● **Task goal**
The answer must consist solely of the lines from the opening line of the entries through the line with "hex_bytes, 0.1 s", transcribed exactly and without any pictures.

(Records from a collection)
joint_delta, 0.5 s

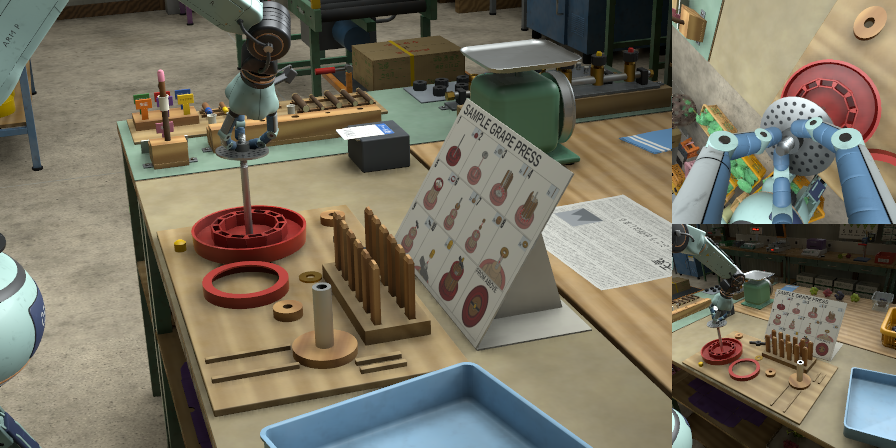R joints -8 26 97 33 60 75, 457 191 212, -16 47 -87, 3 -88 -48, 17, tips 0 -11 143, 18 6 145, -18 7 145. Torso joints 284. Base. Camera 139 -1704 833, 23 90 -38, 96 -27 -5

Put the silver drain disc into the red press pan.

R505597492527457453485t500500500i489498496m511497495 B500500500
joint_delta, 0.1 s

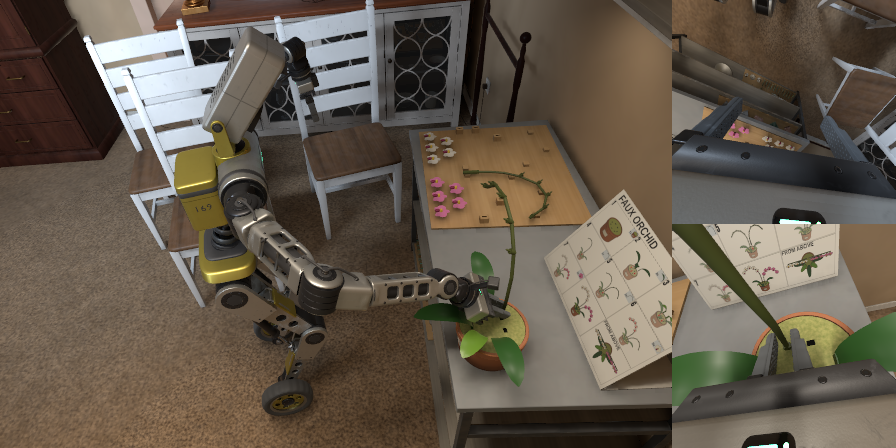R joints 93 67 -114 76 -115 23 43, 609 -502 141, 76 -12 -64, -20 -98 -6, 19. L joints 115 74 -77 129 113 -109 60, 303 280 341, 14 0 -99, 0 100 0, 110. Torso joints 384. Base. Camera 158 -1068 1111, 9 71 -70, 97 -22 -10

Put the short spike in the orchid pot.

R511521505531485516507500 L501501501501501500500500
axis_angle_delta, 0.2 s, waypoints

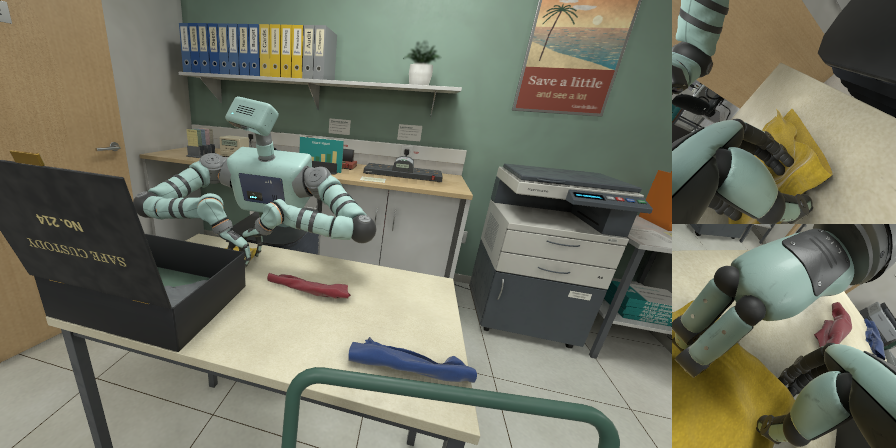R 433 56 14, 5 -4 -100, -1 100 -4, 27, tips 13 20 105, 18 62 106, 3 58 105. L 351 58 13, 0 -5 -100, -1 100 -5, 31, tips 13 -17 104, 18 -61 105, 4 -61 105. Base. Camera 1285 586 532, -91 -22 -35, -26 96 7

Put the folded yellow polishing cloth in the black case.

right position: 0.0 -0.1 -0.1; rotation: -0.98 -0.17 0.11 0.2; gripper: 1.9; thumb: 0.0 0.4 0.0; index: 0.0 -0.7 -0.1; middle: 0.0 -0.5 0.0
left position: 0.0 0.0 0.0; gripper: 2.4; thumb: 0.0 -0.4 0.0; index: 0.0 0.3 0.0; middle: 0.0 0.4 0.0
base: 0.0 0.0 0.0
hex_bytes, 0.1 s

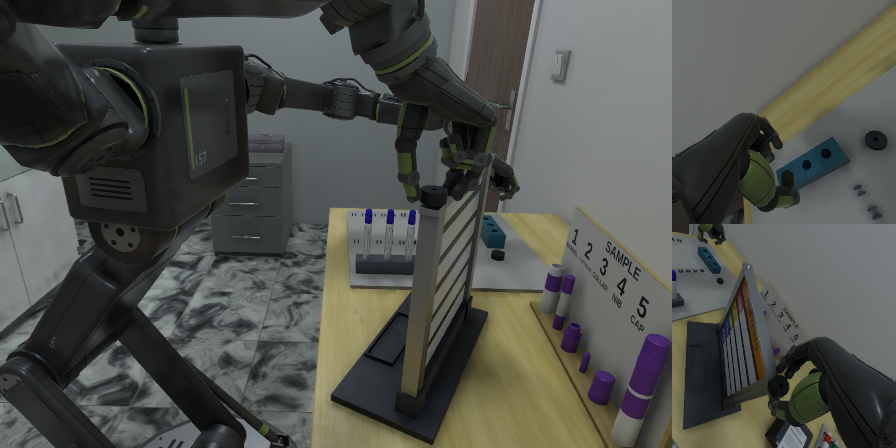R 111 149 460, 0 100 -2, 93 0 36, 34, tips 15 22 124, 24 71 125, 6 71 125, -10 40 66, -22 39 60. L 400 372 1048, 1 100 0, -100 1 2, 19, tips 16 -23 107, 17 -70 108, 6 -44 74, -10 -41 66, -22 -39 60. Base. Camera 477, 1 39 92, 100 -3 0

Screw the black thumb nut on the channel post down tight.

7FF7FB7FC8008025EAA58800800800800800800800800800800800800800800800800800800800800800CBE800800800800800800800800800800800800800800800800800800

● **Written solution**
joint_delta, 0.5 s

R joints -8 26 97 33 60 75, 457 191 212, -16 47 -87, 3 -88 -48, 17, tips 0 -11 143, 18 6 145, -18 7 145. Torso joints 284. Base. Camera 139 -1704 833, 23 90 -38, 96 -27 -5

Put the silver drain disc into the red press pan.

R505597492527457453485t500500500i489498496m511497495 B500500500
joint_delta, 0.1 s

R joints 93 67 -114 76 -115 23 43, 609 -502 141, 76 -12 -64, -20 -98 -6, 19. L joints 115 74 -77 129 113 -109 60, 303 280 341, 14 0 -99, 0 100 0, 110. Torso joints 384. Base. Camera 158 -1068 1111, 9 71 -70, 97 -22 -10

Put the short spike in the orchid pot.

R511521505531485516507500 L501501501501501500500500
axis_angle_delta, 0.2 s, waypoints

R 433 56 14, 5 -4 -100, -1 100 -4, 27, tips 13 20 105, 18 62 106, 3 58 105. L 351 58 13, 0 -5 -100, -1 100 -5, 31, tips 13 -17 104, 18 -61 105, 4 -61 105. Base. Camera 1285 586 532, -91 -22 -35, -26 96 7

Put the folded yellow polishing cloth in the black case.

right position: 0.0 -0.1 -0.1; rotation: -0.98 -0.17 0.11 0.2; gripper: 1.9; thumb: 0.0 0.4 0.0; index: 0.0 -0.7 -0.1; middle: 0.0 -0.5 0.0
left position: 0.0 0.0 0.0; gripper: 2.4; thumb: 0.0 -0.4 0.0; index: 0.0 0.3 0.0; middle: 0.0 0.4 0.0
base: 0.0 0.0 0.0
hex_bytes, 0.1 s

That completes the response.